By Richard Mather
Making his advances in tall steps,
Davie marks Suzie standing small
at the kitchen sink.
She drops something, holds still her breath.
‘No-one’s gonna listen to you, Suzie,
and that’s a fact’.
The ugly brown voice of a drunk
scrapping for a fight.
From him bad odours rise, smells
of fish and river foam, tobacco and beer.
He picks up a carver, puts it down.
‘So don’t even think about it’.
It is evening, it is hot, and a dead carp’s eye
looks up at Suzie from the dish drainer.
An attack is imminent.
Davie patrols the kitchen, his heart
a drum beating a tattoo.
From his hands an anniversary gift
of bella perle plates goes to the wall.
Underfoot a confetti of glass,
the untold fragments of a broken marriage.
‘God damn you, Davie. Get out’.
Suzie’s on her knees, again.
Her patience is stretched thin,
like skin over a hollow frame.
Davie marches over, his steel toe cap
colliding with Suzie’s most tender spot:
yesterday’s bruise.
A deadly quiet occupies the space
vacated by comprehension.
Nothing he says can change anything now.
Davie skulks, his insides
glowing dark; black lava, hot
and inviscid, breaks the crust and surges.

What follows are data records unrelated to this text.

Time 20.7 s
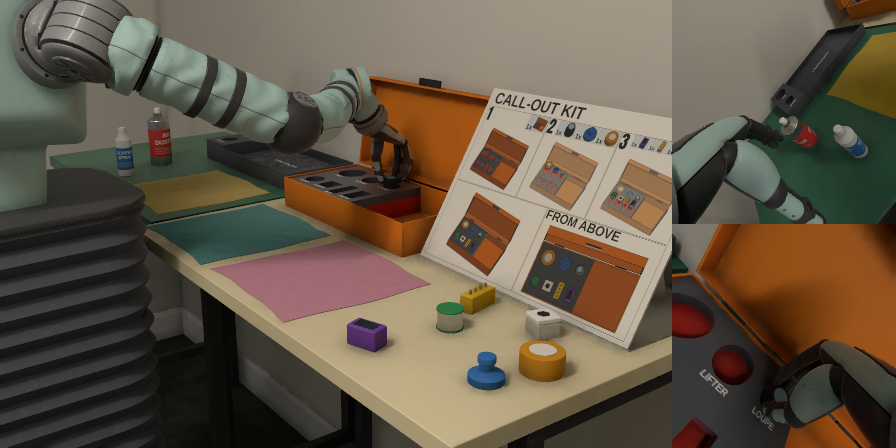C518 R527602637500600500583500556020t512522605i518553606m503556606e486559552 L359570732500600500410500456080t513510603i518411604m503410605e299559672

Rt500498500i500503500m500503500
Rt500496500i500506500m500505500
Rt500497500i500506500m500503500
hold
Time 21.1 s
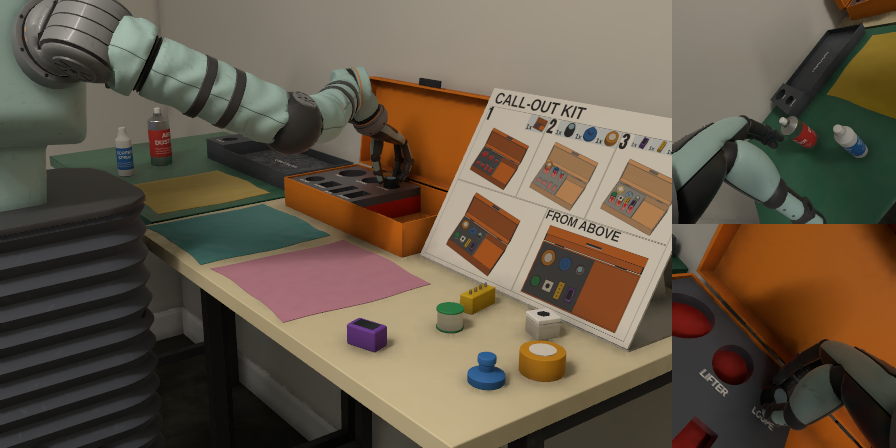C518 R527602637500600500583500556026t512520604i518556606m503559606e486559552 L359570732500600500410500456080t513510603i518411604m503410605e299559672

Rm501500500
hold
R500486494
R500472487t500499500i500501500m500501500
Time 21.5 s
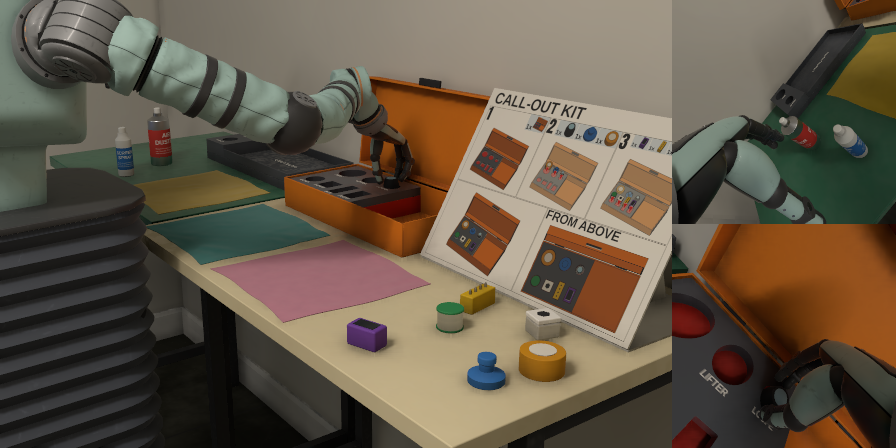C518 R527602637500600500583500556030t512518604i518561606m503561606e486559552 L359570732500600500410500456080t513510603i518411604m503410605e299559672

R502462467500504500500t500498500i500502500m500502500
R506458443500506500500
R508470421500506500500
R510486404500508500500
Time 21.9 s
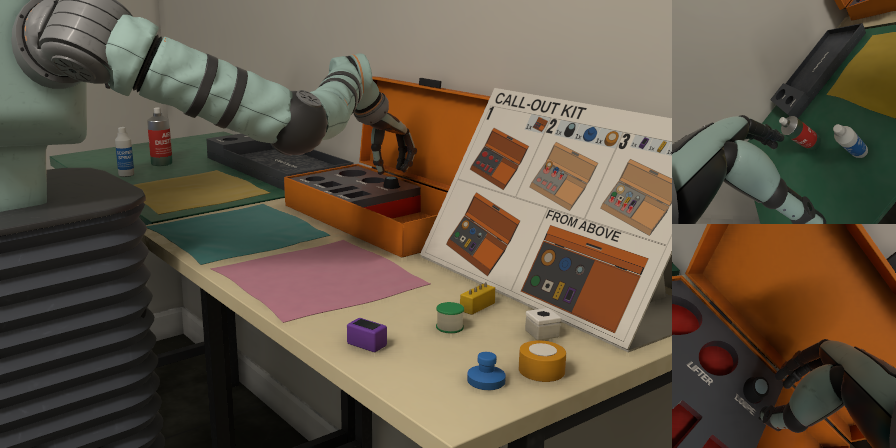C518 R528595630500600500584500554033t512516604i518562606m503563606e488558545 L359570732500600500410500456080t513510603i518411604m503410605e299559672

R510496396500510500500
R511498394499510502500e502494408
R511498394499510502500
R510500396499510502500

House lights flicker and dusk
marks the end of twilight.
II
They came with sirens, these strangers
with their notebooks and equipment.
Intermittent chatter, concerned eyes.
Radio static crackles like fat in the oven.
Suzie’s tearful mother is talking.
Who is the injured party here?
Am I alive? Is he alive? Now look,
when I move my hands the air moves
and cools under the fanning air.
Suzie? You are Suzie, aren’t you?
I confess, I’m Suzie Wilde, woman, wife
and daughter, twenty-nine years old.
III
A knife came to me from the cutting board.
It entered my grasp as objects often do.
I held it like a key to a prison.
Its blade penetrated as deep as I dared.
Behind his back, the knife commits murder.
It fell from my hand onto the kitchen floor.
A wild man of blood, Davie is wild no more.
I sit a while. His hands and face I stroke.
I come to this room; the light doesn’t work.
The room is empty. I straighten the bed,
turn back the covers, and I do all this
with a feeling I cannot name. Not real,
I lie on my back, these red fingers
clasped over my stomach, coffin-like.
Hard I stare at the light that doesn’t work.
From the beam the bulb hangs limp, suspended.
I wonder if the time I’ve served on earth
is a prelude to life, a prelude to death.
And in the darkness of this, our house,
I dream I am dead already and Davie
is the one who is lying in my place.